Black History Month concluded with 3 M’s Museum


By Kate Collins

This Tuesday, some may have noticed the Black History 101 Mobile Museum in the atrium of Schaffer Library. The exhibit this year was focused on the “3 M’s: Martin, Motown & Michael.” The exhibit was followed by presentations by museum curator Khalid el-Hakim and singer and songwriter Dee Dee McNeil.

Last year, the exhibit was featured in the Nott, yet this year Director of Multicultural Affairs Jason Benitez decided on a new location. When asked why, he answered, “The Nott, while a very beautiful building, was challenging last year to get people to come who maybe didn’t read the flyer or it wasn’t on their radar. Because we were inside, I had to go to the door and yell at people outside, sometimes, to come in.

“Here, we felt like there was going to be a lot more foot traffic just day-to-day because of where we are. And we felt that it was important to bring it here so that it could get a little more exposure,” he continued.

Last year, the exhibit was titled “Necessary” and was focused on the contributions and life of Malcolm X; so, most of the artifacts that were present last year were pertinent to him. This year, the exhibit was focused on the 3 M’s, which focused on Martin Luther King, Jr., Michael Jackson and Motown Records.

Despite the difference, Benitez stated that, “Both exhibitions have the same goal, which is to expose people to a chapter of history that you don’t really learn. But the focuses are a little bit different.”

Museum curator and founder Khalid el-Hakim has been collecting memorabilia and artifacts relating to African-American history for over 20 years, obtaining some very profound and thought-provoking material.

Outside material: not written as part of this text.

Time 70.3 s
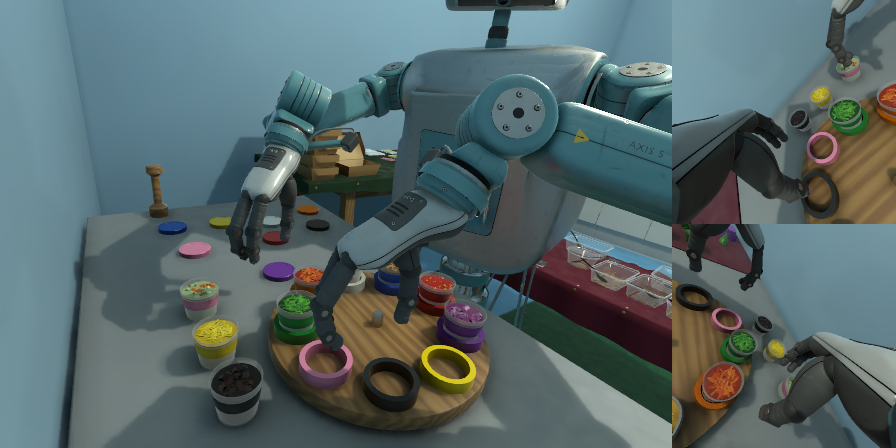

He spoke about the connection of the “3 M’s” to the exhibit, stating, “The connection happened in Detroit in 1963, prior to the March on Washington. Most of us have been taught that the ‘I Have a Dream’ speech was given first at the March on Washington in August of 1963, but most people don’t know that that speech was actually given first in Detroit in June of 1963 at Koppel Hall, and there’s an album that Motown Records recorded and put out during that time period that has that speech on there. So, that’s a little-known black history fact.”

He then went on to talk about the relationship between Michael Jackson and the exhibit. El-Hakim described how Jackson lived his life along the same lines of Martin Luther King, Jr. in his humanitarian records and his global impact in raising social and political commentary on environmental issues and feeding needy children, among other things. El-Hakim remarked that he wanted to formally bring both King and Jackson together with Motown to create this exhibit.

El-Hakim spoke of a non-blood-related “Aunt Dee Dee” who was friends with his mother, who had given him a coloring book when he was a kid.

He spoke about how important he found the book to be, and how it remained prominent in his life for many years, not knowing the context of the life of the woman who had given it to him.

Over the past 10 years, el-Hakim’s mother, knowing that he had started to work in the music industry, began giving him more information on his beloved Aunt which he had not previously been aware of.

He talked about a revolutionary group on the West Coast called the “Watts Prophets,” which, he came to find out that his Aunt Dee Dee had been a singer for. Around that time, he started to collect hip-hop memorabilia.

El-Hakim went on to introduce his illustrious “Aunt Dee Dee,” who proceeded to speak about her hardships of working as a singer/songwriter for Motown Records and beyond.

Having written songs for groups such as The Four Tops and later on Rita Marley, she struggled to get the credit that she well deserved in the industry. Having known many people in the music industry, she provided anecdotes to the audience about Michael Jackson and Bob Marley, etc.

The  presentation and museum served as a proper conclusion to Black History Month and the events presented at Union, bringing together people and generations in a visual way to further educate our campus community.